C'est précisément là que réside le nœud de la question. Les documents officiels de QNET et de son réseau de partenaires, désigné sous l'appellation The V, présentent Fofana Amaral avec les titres d'"Associate V Partner" et de "Diamond Star." Des éléments indiquent que son implication dans le développement de réseaux en Côte d'Ivoire remonterait aux années 2007-2008, et des articles de presse publiés entre 2013 et 2014 le décrivaient alors comme un personnage de niveau directorial à l'échelle régionale.
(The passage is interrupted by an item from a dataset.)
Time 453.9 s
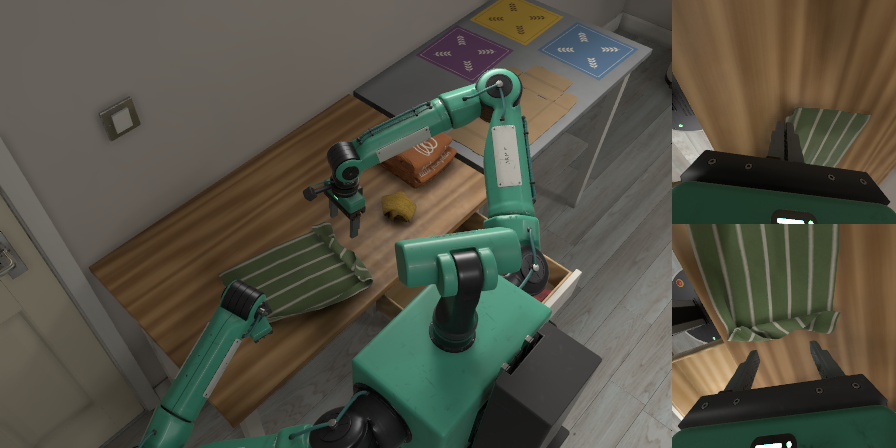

Or cette période correspond précisément à celle au cours de laquelle les interdictions, les sauvetages de victimes et les avertissements officiels liés à la marque QNET se sont accumulés.
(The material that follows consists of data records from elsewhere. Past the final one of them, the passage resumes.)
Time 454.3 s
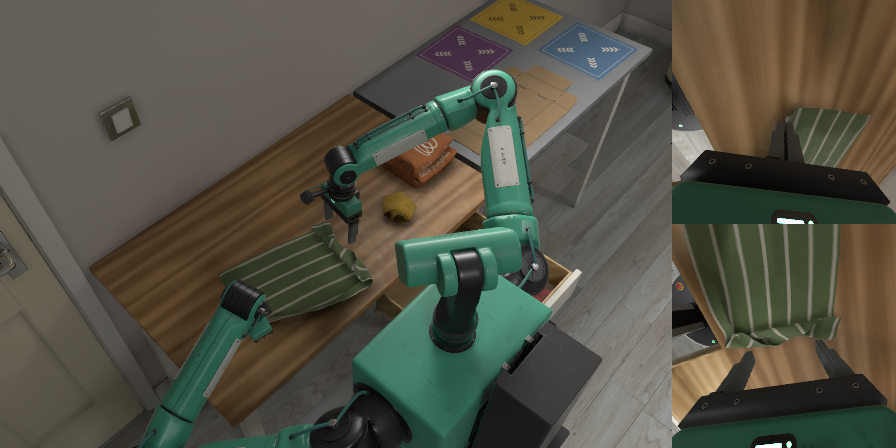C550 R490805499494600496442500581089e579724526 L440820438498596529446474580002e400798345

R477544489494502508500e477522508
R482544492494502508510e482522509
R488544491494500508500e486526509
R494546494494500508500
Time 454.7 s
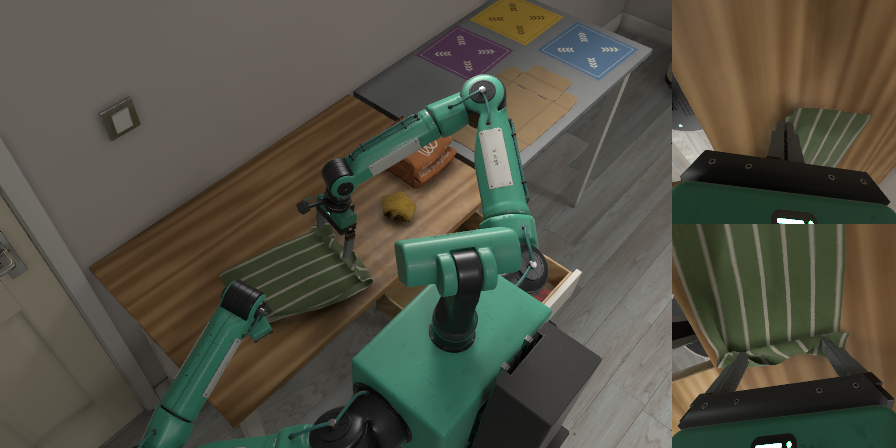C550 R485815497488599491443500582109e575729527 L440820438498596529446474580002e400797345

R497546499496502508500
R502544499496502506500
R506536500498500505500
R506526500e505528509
Cette contradiction est avant tout une question de gouvernance. Quand des centaines de personnes sont secourues et que des ministères publient des alertes sur des promesses d'emploi et de visa liées à une marque, la question de la responsabilité se pose de manière inévitable : qui détenait l'autorité sur ces réseaux, quels mécanismes de surveillance existaient, et les structures hiérarchiques présentées aux recrues ont-elles jamais fait l'objet d'un examen approfondi après chaque intervention des autorités ?
Des lacunes documentaires importantes subsistent et méritent d'être signalées avec précision. Les éléments examinés pour ce compte rendu ne comprennent aucune pièce judiciaire ni aucun document de forces de l'ordre mentionnant Fofana Amaral dans le cadre d'une affaire de traite ou de trafic. Un autre signal a été relevé : des déclarations faites par Fofana Amaral lors d'une interview QNET, dans lesquelles il évoque la propriété de terrains et de plusieurs biens immobiliers. Ces affirmations n'ont pas pu être recoupées avec des registres fonciers ou cadastraux accessibles au public, mais cette lacune constitue un indice faible, pas une preuve d'infraction.
La vérification rigoureuse de l'ensemble de ce dossier repose sur des documents primaires qui n'ont pas encore été pleinement rendus accessibles : les textes complets des décisions du Trésor ivoirien et leurs suites en matière d'exécution, les dossiers de l'EOCO relatifs aux cas documentés, les procès-verbaux d'inculpation et de condamnation du Service de l'immigration ghanéen, ainsi que d'éventuels fichiers de coordination transfrontalière entre autorités de la région.
Pour les non-spécialistes, le cadre d'analyse pertinent est celui de la responsabilité des réseaux de distribution dans les dispositifs de recrutement abusif. Lorsque des gouvernements interviennent à plusieurs reprises sur plusieurs années, et que la marque en cause dispose de représentants régionaux identifiables et valorisés dans ses propres communications, la question de la transparence sur les rôles et les responsabilités de ces figures devient un enjeu de politique publique, indépendamment de toute mise en cause pénale individuelle.
Le prochain jalon à surveiller est la suite concrète donnée aux avertissements du ministère ghanéen des Affaires étrangères de mars 2026 : des poursuites ont-elles été engagées depuis lors, des structures ont-elles été démantelées, et les autorités ivoiriennes ont-elles coordonné leurs actions avec Accra ? Ce sont ces éléments de suivi qui permettront de déterminer si la séquence observée relève d'une réponse réglementaire cohérente ou d'une série d'interventions isolées sans effet durable.